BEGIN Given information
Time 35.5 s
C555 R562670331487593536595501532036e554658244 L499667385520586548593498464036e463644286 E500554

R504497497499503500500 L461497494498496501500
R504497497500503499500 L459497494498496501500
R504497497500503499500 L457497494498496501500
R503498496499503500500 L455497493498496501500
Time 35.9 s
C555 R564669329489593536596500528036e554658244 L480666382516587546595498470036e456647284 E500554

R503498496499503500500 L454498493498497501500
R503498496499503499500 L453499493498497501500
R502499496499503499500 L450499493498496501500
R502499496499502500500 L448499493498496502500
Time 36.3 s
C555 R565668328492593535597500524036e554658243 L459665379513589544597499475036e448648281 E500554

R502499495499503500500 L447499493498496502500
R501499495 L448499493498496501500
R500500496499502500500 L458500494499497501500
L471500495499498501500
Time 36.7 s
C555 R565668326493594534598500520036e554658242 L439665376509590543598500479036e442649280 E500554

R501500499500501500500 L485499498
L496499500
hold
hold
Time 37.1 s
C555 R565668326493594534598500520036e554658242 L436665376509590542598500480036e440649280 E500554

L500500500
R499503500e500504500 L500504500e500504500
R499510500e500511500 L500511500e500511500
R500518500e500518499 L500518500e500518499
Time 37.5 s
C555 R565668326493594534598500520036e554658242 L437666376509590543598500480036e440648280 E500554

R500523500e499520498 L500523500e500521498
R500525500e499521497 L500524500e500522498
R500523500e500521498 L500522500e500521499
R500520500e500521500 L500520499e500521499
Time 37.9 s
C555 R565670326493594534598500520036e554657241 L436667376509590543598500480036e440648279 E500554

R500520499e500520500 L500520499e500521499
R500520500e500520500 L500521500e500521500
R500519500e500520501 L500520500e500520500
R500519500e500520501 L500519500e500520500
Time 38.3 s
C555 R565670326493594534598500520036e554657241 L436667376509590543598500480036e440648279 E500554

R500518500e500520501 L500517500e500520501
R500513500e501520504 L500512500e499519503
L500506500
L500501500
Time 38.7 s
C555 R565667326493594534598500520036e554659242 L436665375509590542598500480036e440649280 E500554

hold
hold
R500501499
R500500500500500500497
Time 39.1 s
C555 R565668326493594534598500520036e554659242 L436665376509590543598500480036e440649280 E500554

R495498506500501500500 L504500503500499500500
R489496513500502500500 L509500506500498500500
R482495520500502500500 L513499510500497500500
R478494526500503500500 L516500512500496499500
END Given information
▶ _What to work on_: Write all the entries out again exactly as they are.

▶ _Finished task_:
Time 35.5 s
C555 R562670331487593536595501532036e554658244 L499667385520586548593498464036e463644286 E500554

R504497497499503500500 L461497494498496501500
R504497497500503499500 L459497494498496501500
R504497497500503499500 L457497494498496501500
R503498496499503500500 L455497493498496501500
Time 35.9 s
C555 R564669329489593536596500528036e554658244 L480666382516587546595498470036e456647284 E500554

R503498496499503500500 L454498493498497501500
R503498496499503499500 L453499493498497501500
R502499496499503499500 L450499493498496501500
R502499496499502500500 L448499493498496502500
Time 36.3 s
C555 R565668328492593535597500524036e554658243 L459665379513589544597499475036e448648281 E500554

R502499495499503500500 L447499493498496502500
R501499495 L448499493498496501500
R500500496499502500500 L458500494499497501500
L471500495499498501500
Time 36.7 s
C555 R565668326493594534598500520036e554658242 L439665376509590543598500479036e442649280 E500554

R501500499500501500500 L485499498
L496499500
hold
hold
Time 37.1 s
C555 R565668326493594534598500520036e554658242 L436665376509590542598500480036e440649280 E500554

L500500500
R499503500e500504500 L500504500e500504500
R499510500e500511500 L500511500e500511500
R500518500e500518499 L500518500e500518499
Time 37.5 s
C555 R565668326493594534598500520036e554658242 L437666376509590543598500480036e440648280 E500554

R500523500e499520498 L500523500e500521498
R500525500e499521497 L500524500e500522498
R500523500e500521498 L500522500e500521499
R500520500e500521500 L500520499e500521499
Time 37.9 s
C555 R565670326493594534598500520036e554657241 L436667376509590543598500480036e440648279 E500554

R500520499e500520500 L500520499e500521499
R500520500e500520500 L500521500e500521500
R500519500e500520501 L500520500e500520500
R500519500e500520501 L500519500e500520500
Time 38.3 s
C555 R565670326493594534598500520036e554657241 L436667376509590543598500480036e440648279 E500554

R500518500e500520501 L500517500e500520501
R500513500e501520504 L500512500e499519503
L500506500
L500501500
Time 38.7 s
C555 R565667326493594534598500520036e554659242 L436665375509590542598500480036e440649280 E500554

hold
hold
R500501499
R500500500500500500497
Time 39.1 s
C555 R565668326493594534598500520036e554659242 L436665376509590543598500480036e440649280 E500554

R495498506500501500500 L504500503500499500500
R489496513500502500500 L509500506500498500500
R482495520500502500500 L513499510500497500500
R478494526500503500500 L516500512500496499500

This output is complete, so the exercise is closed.